Flubot Android Trojan infrastructure shut down by Europol

Paragraph[German]The Android banking Trojan Flubot caused major damage to victims on Android systems since 2021. The last major campaign was reported a few days ago. Now Europol seems to have managed to shut down the infrastructure of the Flubot Android Trojan. Whether this will stop the business model is another matter.


The Flubot smishing plague

I reported several times about banking trojan Flubot, that infects Android devices. Cybercriminals are targeting smartphone users in Europe with their smishing campaign to spread the Flubot malware to steal personal banking data on mobile phones in Europe. Germany is the most affected of all countries: 37.39% of the attack attempts observed by Bitdefender took place in this country.

The Flubot Trojan was first discovered in its current form in December 2020. In 2021, FluBot gained prominence and compromised a large number of devices worldwide. In addition to Germany, there were probably more significant incidents in Spain and Finland. Europol calls Flubot the fastest spreading mobile malware. The backers spread this Android FluBot malware very aggressively via SMS. The Trojan then stole passwords, online banking data, and other sensitive information from infected smartphones around the world.

In Germany, the criminals used a fake version of DHL's mobile app, the real version of which is very widespread and popular with over a million installations. Flubot's operators spread their malware directly via personalized SMS, so-called "smishing". Then, the malicious version of the DHL mobile app was installed by the duped users via sideloading on Android devices using the sent links.

Europol seizes the infrastructure

Now Europol announces the seizure of the SMS-based FluBot spyware or its associated infrastructure, as reported in the following tweet. Die Europol has published the details in this announcement


In an internationally cooperated law enforcement operation involving 11 countries, the Flubot Android malware – or rather its infrastructure – has been smashed. Already in early May, since the cybergang's infrastructure was successfully disrupted by the Dutch police (Politie), this malware strain was rendered inactive.

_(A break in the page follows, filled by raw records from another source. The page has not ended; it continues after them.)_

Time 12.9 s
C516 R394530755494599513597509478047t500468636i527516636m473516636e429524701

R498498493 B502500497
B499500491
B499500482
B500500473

The infrastructure disruption operation is the result of a complex investigation involving law enforcement agencies from Australia, Belgium, Finland, Hungary, Ireland, Spain, Sweden, Switzerland, the Netherlands, and the United States, with Europol's European Cybercrime Centre (EC3) coordinating international activities. The following police agencies were involved in the operation:

  • Australia: Australian Federal Police
  • Belgium: Federal Police (Federale Politie / Police Fédérale)
  • Finland: National Bureau of Investigation (Poliisi)
  • Hungary : National Bureau of Investigation (Nemzeti Nyomozó Iroda)
  • Ireland: An Garda Síochána
  • Romania: Romanian Police (Poliția Română)
  • Sweden: Swedish Police Authority (Polisen)
  • Switzerland: Federal Office of Police (fedpol)
  • Spain: National Police (Policia Nacional) 
  • Netherlands: National Police (Politie)
  • United States: United States Secret Service

It says: Under the leadership of the Netherlands Police, in cooperation with the eleven countries: Australia, Belgium, Finland, Hungary, Ireland, Spain, Switzerland, USA, succeeded in locating and shutting down the infrastructure at the end of May. Investigations are continuing with the aim of identifying the perpetrators. It would be good, of course, if those behind it could be apprehended – because the infrastructure could be rebuilt.

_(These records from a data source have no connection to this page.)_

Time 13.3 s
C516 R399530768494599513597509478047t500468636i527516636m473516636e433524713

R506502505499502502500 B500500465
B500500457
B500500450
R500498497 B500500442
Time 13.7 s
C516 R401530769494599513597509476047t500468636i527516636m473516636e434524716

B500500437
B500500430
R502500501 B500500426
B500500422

Users who suspect they have this malware on their Android devices should reset them to factory settings – recommend by Europol. Problem is rather to find out if the malware is on the device. That could be determined by a virus scanner app. Europol writes: If you tap on an app and it doesn't open, or if you try to uninstall an app and an error message appears instead, this is an indication of malware, they say.